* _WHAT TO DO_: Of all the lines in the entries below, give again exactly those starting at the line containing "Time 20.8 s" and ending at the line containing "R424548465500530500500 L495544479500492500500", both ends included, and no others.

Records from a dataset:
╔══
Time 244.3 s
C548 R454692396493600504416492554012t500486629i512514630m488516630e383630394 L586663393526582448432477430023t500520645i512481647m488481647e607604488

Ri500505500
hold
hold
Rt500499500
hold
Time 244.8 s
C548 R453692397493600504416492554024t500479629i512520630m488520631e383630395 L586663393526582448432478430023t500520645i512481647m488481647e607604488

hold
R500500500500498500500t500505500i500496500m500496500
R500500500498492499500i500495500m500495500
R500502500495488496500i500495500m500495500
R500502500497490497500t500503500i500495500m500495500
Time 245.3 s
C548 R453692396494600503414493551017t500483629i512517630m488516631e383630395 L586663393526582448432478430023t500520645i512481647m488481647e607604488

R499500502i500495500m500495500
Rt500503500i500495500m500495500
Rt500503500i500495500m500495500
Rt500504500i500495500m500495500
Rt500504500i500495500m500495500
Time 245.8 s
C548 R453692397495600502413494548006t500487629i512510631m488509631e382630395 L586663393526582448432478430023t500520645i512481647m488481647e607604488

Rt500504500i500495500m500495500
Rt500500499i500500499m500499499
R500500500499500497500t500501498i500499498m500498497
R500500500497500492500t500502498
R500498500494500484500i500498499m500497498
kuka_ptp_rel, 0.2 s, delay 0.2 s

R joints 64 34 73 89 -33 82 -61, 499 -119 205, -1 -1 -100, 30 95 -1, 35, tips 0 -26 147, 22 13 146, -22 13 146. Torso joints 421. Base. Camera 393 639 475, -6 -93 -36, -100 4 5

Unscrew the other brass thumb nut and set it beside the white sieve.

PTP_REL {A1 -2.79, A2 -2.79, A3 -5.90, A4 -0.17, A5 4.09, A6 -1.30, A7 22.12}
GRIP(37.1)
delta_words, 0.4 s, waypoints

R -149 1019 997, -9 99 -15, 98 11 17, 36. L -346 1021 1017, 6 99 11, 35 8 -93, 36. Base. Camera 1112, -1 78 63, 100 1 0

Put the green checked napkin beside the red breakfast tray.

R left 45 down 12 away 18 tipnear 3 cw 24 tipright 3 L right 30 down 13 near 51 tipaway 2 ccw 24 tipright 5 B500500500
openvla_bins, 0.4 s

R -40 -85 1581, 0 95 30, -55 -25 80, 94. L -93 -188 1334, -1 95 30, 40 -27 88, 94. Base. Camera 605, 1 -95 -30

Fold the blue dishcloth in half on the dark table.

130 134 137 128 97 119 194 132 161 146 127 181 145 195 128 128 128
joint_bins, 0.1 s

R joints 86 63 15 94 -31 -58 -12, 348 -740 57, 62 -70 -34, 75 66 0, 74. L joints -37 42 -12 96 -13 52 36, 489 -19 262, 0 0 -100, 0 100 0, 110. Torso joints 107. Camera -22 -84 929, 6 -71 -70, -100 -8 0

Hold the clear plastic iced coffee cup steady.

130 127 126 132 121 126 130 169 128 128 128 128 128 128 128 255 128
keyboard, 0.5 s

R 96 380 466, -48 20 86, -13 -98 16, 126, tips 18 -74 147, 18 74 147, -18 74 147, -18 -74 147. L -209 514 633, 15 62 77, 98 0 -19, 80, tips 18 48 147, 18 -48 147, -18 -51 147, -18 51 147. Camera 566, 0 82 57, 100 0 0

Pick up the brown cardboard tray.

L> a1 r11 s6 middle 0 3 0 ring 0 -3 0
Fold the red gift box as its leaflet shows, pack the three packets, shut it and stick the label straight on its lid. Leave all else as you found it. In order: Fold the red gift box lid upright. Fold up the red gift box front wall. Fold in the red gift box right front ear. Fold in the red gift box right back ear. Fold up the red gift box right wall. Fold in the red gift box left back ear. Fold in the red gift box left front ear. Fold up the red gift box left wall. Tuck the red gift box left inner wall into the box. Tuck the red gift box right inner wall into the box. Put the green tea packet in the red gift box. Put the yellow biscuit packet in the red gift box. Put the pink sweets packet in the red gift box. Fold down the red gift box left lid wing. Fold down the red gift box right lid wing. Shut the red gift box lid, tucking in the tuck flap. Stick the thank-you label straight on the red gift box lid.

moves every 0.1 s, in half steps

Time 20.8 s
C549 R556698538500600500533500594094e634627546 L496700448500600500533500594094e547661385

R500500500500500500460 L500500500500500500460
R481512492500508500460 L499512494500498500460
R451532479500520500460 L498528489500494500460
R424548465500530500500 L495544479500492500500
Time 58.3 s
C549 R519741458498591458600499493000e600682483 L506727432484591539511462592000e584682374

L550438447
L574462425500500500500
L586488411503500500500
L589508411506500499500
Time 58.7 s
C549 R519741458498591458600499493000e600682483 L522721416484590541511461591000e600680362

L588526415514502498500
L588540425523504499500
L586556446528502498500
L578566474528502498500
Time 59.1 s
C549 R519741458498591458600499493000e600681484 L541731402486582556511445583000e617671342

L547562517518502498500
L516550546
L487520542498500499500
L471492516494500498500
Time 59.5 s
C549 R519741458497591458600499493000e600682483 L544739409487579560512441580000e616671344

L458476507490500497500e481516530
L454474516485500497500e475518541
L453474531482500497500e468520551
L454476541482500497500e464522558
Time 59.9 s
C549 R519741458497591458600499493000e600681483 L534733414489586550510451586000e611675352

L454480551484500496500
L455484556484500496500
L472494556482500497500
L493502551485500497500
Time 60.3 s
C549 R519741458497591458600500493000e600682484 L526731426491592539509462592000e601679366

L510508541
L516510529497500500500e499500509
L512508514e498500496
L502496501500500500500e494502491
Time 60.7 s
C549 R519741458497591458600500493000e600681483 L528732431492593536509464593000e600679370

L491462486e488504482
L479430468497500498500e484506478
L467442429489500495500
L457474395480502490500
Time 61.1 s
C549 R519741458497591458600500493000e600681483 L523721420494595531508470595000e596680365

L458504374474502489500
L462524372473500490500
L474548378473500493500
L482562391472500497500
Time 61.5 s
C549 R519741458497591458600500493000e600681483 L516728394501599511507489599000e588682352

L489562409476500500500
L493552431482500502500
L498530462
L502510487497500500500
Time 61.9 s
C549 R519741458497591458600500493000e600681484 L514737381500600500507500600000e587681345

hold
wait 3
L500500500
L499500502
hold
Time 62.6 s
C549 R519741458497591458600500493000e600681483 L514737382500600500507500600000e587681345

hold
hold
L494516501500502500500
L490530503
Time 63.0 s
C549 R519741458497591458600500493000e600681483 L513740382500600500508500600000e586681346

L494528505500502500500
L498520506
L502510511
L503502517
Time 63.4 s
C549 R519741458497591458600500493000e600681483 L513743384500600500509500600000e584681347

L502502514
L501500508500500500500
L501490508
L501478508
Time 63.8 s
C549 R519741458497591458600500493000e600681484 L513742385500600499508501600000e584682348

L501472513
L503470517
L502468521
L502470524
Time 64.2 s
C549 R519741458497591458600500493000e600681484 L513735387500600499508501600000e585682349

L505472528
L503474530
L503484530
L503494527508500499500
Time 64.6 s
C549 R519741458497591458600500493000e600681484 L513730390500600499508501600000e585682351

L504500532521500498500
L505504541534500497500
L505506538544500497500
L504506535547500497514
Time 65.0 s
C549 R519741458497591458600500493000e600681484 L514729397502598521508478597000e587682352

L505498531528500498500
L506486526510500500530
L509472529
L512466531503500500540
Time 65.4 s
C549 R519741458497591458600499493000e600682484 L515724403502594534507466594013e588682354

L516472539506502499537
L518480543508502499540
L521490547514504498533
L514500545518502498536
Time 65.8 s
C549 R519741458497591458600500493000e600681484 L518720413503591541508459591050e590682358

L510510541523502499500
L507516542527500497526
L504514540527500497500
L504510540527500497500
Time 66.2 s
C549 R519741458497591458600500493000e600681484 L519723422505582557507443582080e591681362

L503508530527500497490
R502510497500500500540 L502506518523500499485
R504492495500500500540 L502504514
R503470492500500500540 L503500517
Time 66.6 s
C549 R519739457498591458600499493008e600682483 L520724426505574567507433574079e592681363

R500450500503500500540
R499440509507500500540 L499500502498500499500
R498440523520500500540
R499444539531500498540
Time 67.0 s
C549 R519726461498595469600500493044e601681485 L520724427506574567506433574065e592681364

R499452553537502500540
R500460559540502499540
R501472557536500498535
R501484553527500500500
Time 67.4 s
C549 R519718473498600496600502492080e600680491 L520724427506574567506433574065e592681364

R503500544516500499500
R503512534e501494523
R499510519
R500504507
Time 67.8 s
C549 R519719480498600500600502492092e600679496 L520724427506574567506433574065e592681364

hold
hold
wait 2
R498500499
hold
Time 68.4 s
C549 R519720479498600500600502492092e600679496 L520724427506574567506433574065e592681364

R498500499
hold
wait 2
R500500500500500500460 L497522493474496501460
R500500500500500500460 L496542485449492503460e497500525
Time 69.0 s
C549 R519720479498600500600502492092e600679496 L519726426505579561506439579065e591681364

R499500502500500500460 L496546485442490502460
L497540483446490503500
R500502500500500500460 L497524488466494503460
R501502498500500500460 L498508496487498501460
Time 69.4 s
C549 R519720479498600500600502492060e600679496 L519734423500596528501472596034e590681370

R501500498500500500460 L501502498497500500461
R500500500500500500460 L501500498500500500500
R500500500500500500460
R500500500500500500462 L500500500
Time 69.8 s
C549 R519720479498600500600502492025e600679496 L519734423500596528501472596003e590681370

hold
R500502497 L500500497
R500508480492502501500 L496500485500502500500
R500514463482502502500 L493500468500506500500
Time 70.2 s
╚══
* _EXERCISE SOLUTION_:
Time 20.8 s
C549 R556698538500600500533500594094e634627546 L496700448500600500533500594094e547661385

R500500500500500500460 L500500500500500500460
R481512492500508500460 L499512494500498500460
R451532479500520500460 L498528489500494500460
R424548465500530500500 L495544479500492500500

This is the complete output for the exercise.